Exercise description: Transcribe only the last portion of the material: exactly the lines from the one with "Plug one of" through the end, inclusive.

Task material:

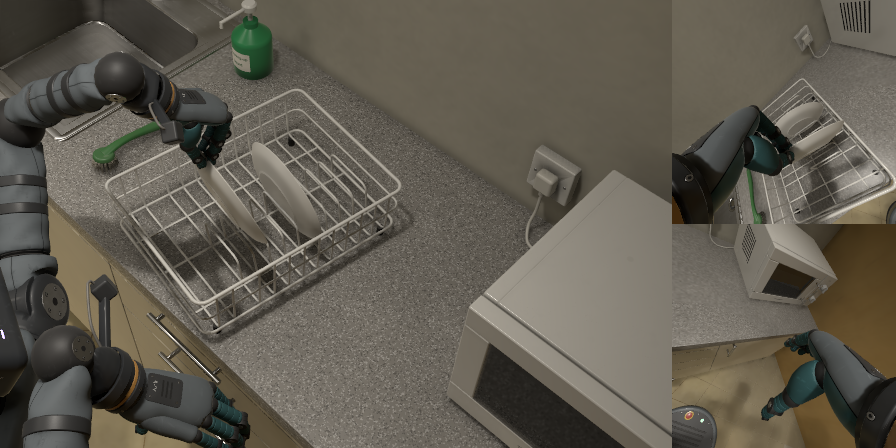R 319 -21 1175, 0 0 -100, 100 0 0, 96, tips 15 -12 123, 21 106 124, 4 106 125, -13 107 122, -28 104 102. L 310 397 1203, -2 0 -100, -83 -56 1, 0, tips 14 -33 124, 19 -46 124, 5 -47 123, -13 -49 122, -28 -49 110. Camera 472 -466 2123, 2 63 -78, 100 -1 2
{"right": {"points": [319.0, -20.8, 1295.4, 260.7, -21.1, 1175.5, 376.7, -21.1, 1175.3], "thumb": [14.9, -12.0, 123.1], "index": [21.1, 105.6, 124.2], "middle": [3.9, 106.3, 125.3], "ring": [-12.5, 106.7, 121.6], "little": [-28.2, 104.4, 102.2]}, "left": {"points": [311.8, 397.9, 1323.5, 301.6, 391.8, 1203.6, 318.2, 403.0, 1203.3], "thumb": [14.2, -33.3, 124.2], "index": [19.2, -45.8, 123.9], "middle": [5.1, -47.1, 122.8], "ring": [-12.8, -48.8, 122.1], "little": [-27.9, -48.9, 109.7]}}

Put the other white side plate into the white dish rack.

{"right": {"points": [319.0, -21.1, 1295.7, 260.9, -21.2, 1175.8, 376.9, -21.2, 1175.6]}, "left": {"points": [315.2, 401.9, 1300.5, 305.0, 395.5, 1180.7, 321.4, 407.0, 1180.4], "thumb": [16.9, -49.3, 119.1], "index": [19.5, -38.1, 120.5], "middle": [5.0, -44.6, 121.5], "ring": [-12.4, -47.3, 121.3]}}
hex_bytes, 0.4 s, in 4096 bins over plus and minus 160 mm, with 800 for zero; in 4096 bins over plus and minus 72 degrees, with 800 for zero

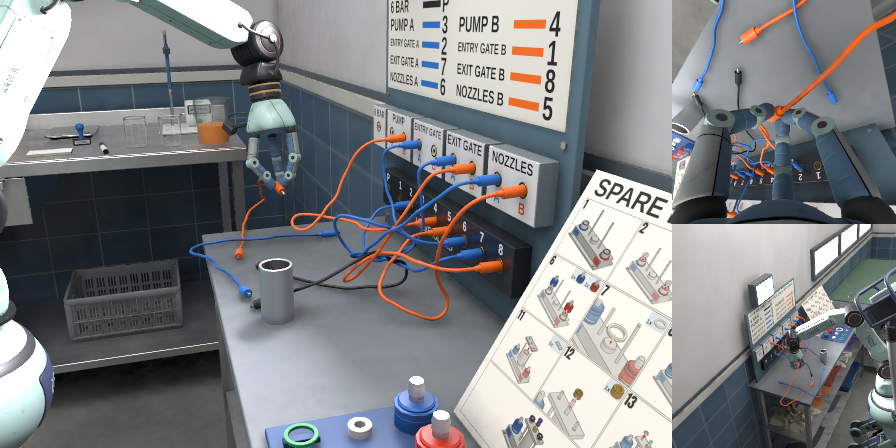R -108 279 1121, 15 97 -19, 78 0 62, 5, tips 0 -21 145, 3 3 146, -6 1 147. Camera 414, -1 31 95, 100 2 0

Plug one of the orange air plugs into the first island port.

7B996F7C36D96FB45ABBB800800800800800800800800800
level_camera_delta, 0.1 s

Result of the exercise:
Plug one of the orange air plugs into the first island port.

7B996F7C36D96FB45ABBB800800800800800800800800800
level_camera_delta, 0.1 s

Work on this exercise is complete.